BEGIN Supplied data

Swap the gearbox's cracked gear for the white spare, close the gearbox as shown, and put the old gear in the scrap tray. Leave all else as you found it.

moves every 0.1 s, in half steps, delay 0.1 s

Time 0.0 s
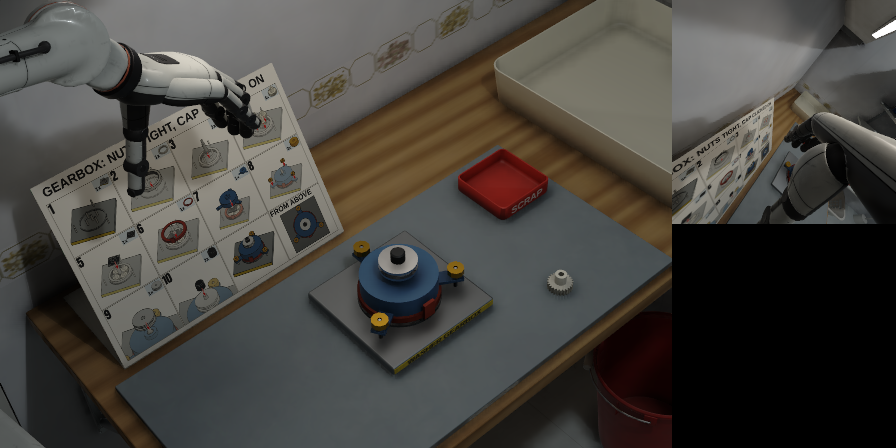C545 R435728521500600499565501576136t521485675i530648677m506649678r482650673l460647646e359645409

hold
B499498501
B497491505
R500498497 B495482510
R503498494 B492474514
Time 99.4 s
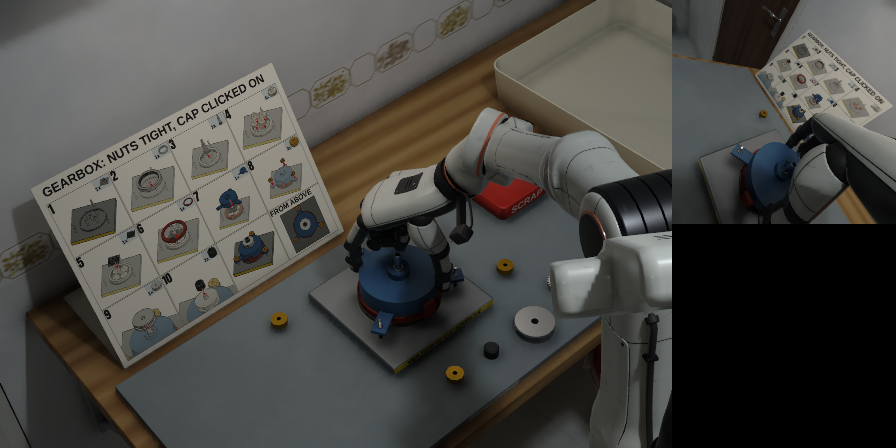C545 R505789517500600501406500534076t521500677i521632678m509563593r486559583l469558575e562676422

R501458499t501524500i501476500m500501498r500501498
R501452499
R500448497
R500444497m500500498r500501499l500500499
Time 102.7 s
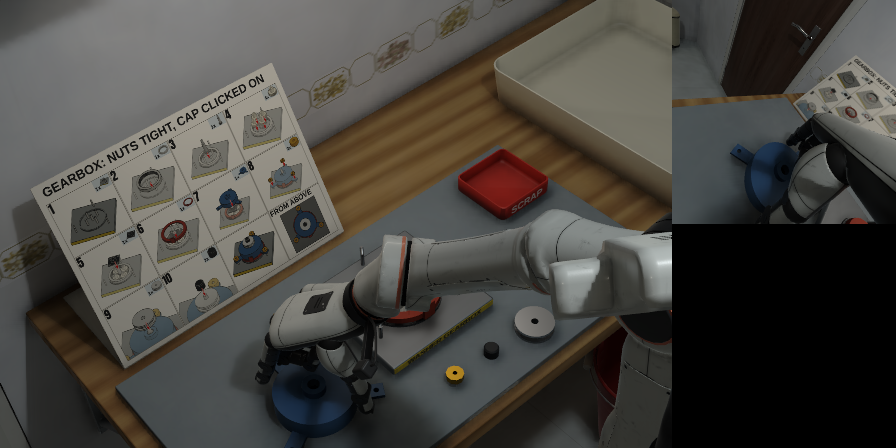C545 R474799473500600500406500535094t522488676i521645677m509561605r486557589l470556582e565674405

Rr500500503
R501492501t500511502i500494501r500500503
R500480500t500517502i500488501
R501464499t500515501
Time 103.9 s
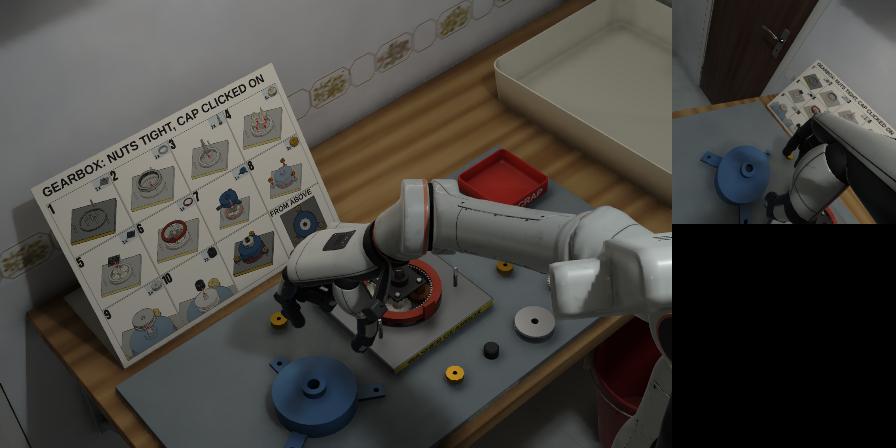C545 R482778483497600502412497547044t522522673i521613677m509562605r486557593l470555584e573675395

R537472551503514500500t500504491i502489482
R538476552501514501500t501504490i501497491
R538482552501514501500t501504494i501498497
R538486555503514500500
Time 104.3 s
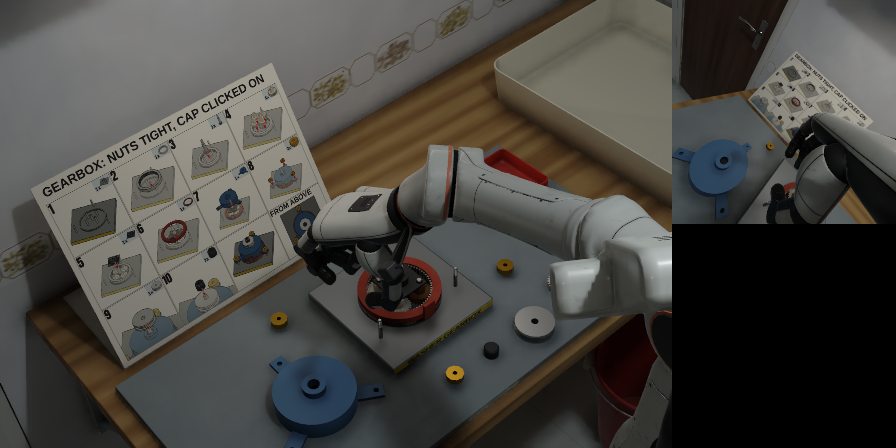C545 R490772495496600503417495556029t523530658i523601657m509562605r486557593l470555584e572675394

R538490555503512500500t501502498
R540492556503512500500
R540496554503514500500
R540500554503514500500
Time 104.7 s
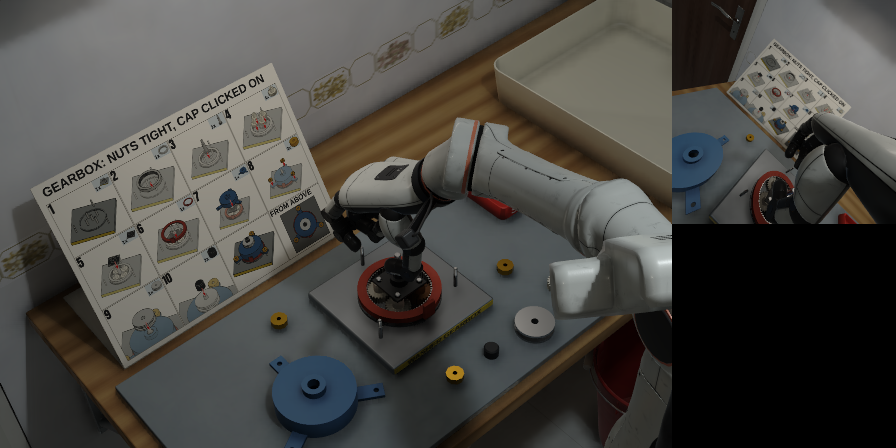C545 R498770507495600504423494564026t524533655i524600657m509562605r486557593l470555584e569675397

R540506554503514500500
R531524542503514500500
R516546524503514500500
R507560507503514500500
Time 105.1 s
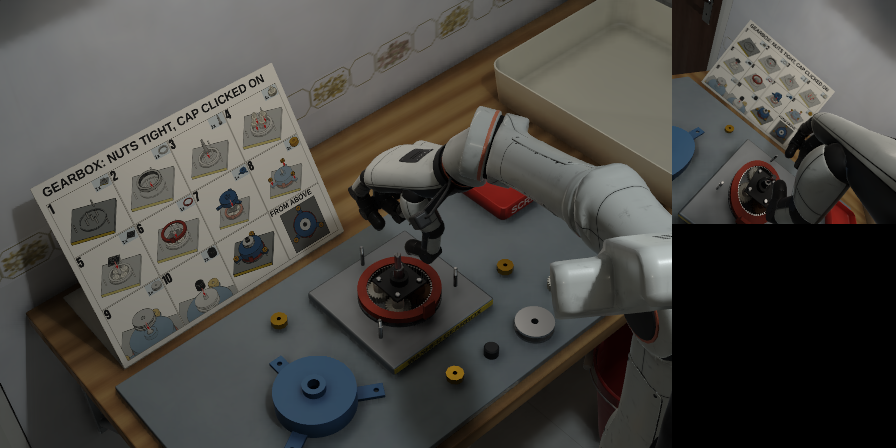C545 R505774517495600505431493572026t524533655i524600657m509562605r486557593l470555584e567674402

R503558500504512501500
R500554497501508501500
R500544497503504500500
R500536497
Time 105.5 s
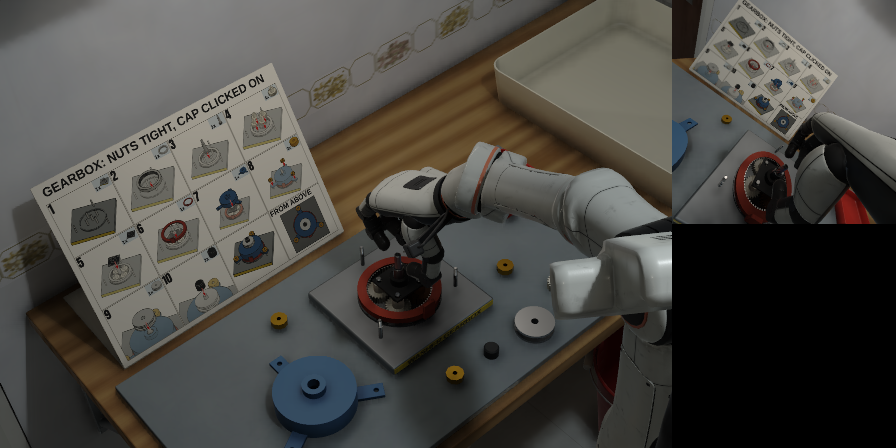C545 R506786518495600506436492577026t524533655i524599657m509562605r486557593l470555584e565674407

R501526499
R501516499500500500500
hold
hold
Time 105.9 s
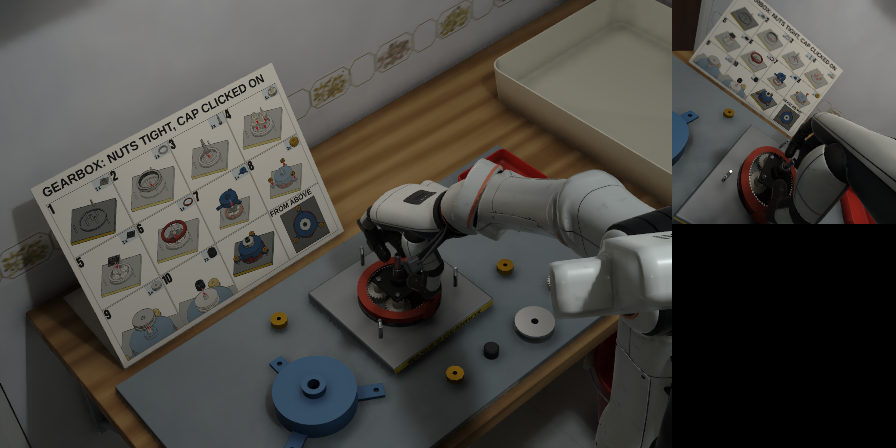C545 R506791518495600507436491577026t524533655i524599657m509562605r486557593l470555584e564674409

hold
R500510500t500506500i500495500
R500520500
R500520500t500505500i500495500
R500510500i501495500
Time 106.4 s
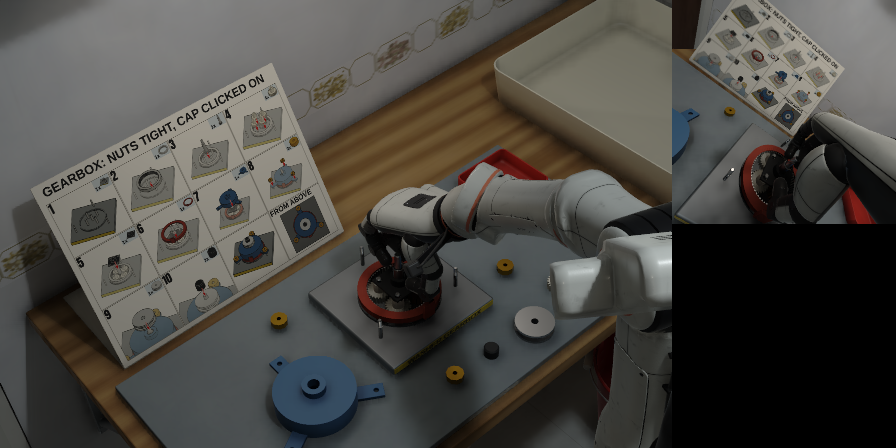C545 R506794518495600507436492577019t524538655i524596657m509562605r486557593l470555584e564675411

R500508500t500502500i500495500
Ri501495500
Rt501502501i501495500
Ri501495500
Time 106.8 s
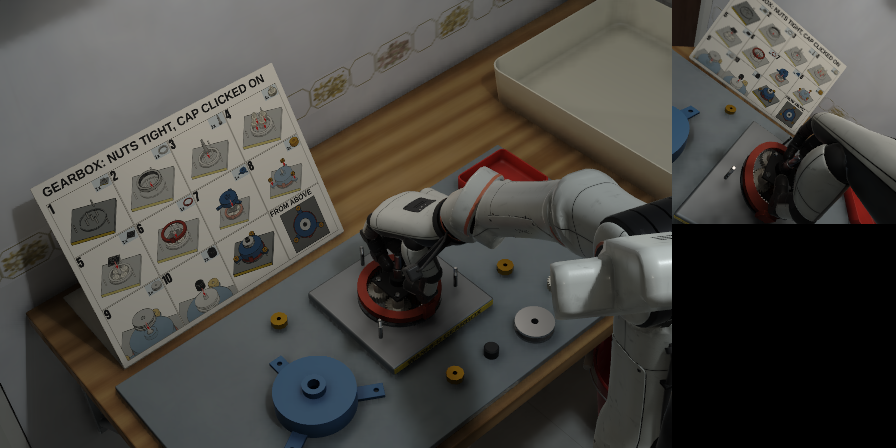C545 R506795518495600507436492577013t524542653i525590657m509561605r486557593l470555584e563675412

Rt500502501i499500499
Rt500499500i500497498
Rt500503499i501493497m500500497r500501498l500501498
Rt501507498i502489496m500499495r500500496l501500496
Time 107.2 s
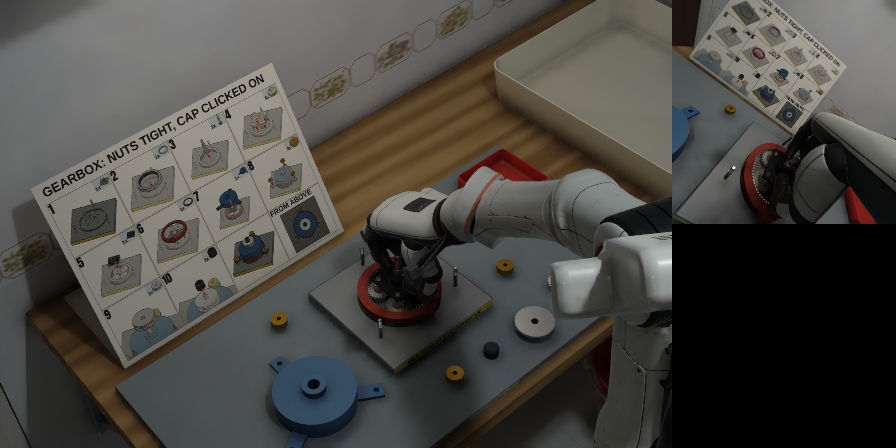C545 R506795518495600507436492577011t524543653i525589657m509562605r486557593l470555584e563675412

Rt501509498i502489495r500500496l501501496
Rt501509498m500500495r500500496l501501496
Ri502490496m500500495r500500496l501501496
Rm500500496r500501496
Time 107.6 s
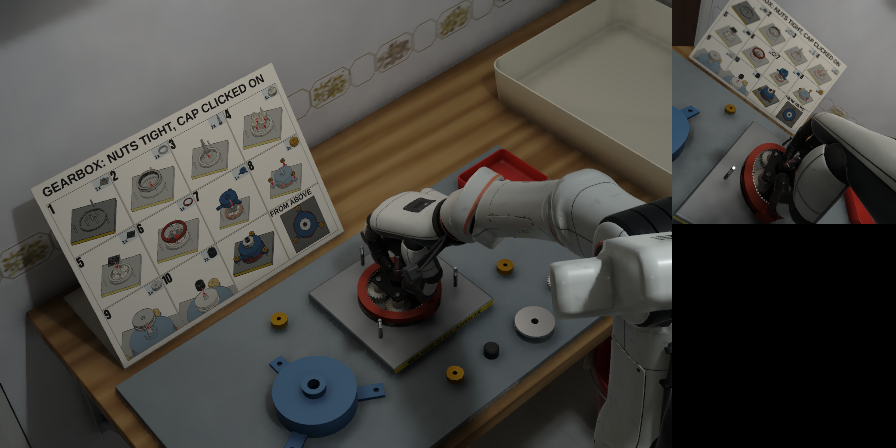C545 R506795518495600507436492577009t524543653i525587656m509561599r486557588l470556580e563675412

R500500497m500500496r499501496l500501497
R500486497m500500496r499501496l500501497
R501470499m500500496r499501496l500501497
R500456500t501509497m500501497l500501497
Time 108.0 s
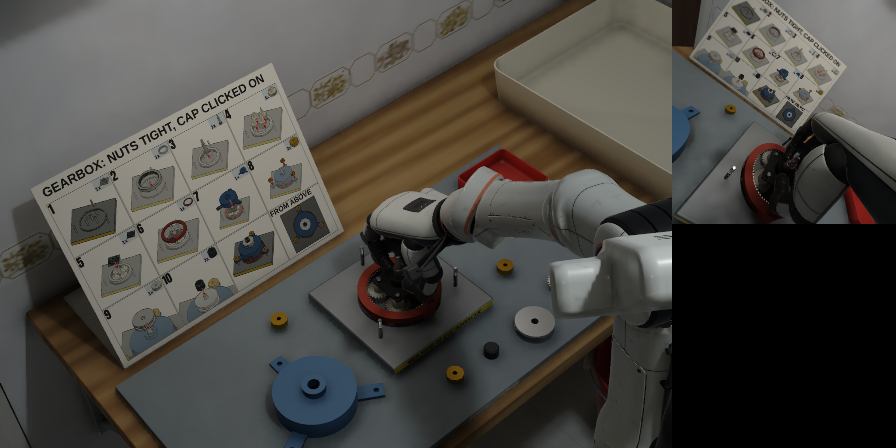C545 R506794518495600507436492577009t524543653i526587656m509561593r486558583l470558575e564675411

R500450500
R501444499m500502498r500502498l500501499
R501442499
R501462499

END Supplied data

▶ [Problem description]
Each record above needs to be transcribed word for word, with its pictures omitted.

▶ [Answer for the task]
Swap the gearbox's cracked gear for the white spare, close the gearbox as shown, and put the old gear in the scrap tray. Leave all else as you found it.

moves every 0.1 s, in half steps, delay 0.1 s

Time 0.0 s
C545 R435728521500600499565501576136t521485675i530648677m506649678r482650673l460647646e359645409

hold
B499498501
B497491505
R500498497 B495482510
R503498494 B492474514
Time 99.4 s
C545 R505789517500600501406500534076t521500677i521632678m509563593r486559583l469558575e562676422

R501458499t501524500i501476500m500501498r500501498
R501452499
R500448497
R500444497m500500498r500501499l500500499
Time 102.7 s
C545 R474799473500600500406500535094t522488676i521645677m509561605r486557589l470556582e565674405

Rr500500503
R501492501t500511502i500494501r500500503
R500480500t500517502i500488501
R501464499t500515501
Time 103.9 s
C545 R482778483497600502412497547044t522522673i521613677m509562605r486557593l470555584e573675395

R537472551503514500500t500504491i502489482
R538476552501514501500t501504490i501497491
R538482552501514501500t501504494i501498497
R538486555503514500500
Time 104.3 s
C545 R490772495496600503417495556029t523530658i523601657m509562605r486557593l470555584e572675394

R538490555503512500500t501502498
R540492556503512500500
R540496554503514500500
R540500554503514500500
Time 104.7 s
C545 R498770507495600504423494564026t524533655i524600657m509562605r486557593l470555584e569675397

R540506554503514500500
R531524542503514500500
R516546524503514500500
R507560507503514500500
Time 105.1 s
C545 R505774517495600505431493572026t524533655i524600657m509562605r486557593l470555584e567674402

R503558500504512501500
R500554497501508501500
R500544497503504500500
R500536497
Time 105.5 s
C545 R506786518495600506436492577026t524533655i524599657m509562605r486557593l470555584e565674407

R501526499
R501516499500500500500
hold
hold
Time 105.9 s
C545 R506791518495600507436491577026t524533655i524599657m509562605r486557593l470555584e564674409

hold
R500510500t500506500i500495500
R500520500
R500520500t500505500i500495500
R500510500i501495500
Time 106.4 s
C545 R506794518495600507436492577019t524538655i524596657m509562605r486557593l470555584e564675411

R500508500t500502500i500495500
Ri501495500
Rt501502501i501495500
Ri501495500
Time 106.8 s
C545 R506795518495600507436492577013t524542653i525590657m509561605r486557593l470555584e563675412

Rt500502501i499500499
Rt500499500i500497498
Rt500503499i501493497m500500497r500501498l500501498
Rt501507498i502489496m500499495r500500496l501500496
Time 107.2 s
C545 R506795518495600507436492577011t524543653i525589657m509562605r486557593l470555584e563675412

Rt501509498i502489495r500500496l501501496
Rt501509498m500500495r500500496l501501496
Ri502490496m500500495r500500496l501501496
Rm500500496r500501496
Time 107.6 s
C545 R506795518495600507436492577009t524543653i525587656m509561599r486557588l470556580e563675412

R500500497m500500496r499501496l500501497
R500486497m500500496r499501496l500501497
R501470499m500500496r499501496l500501497
R500456500t501509497m500501497l500501497
Time 108.0 s
C545 R506794518495600507436492577009t524543653i526587656m509561593r486558583l470558575e564675411

R500450500
R501444499m500502498r500502498l500501499
R501442499
R501462499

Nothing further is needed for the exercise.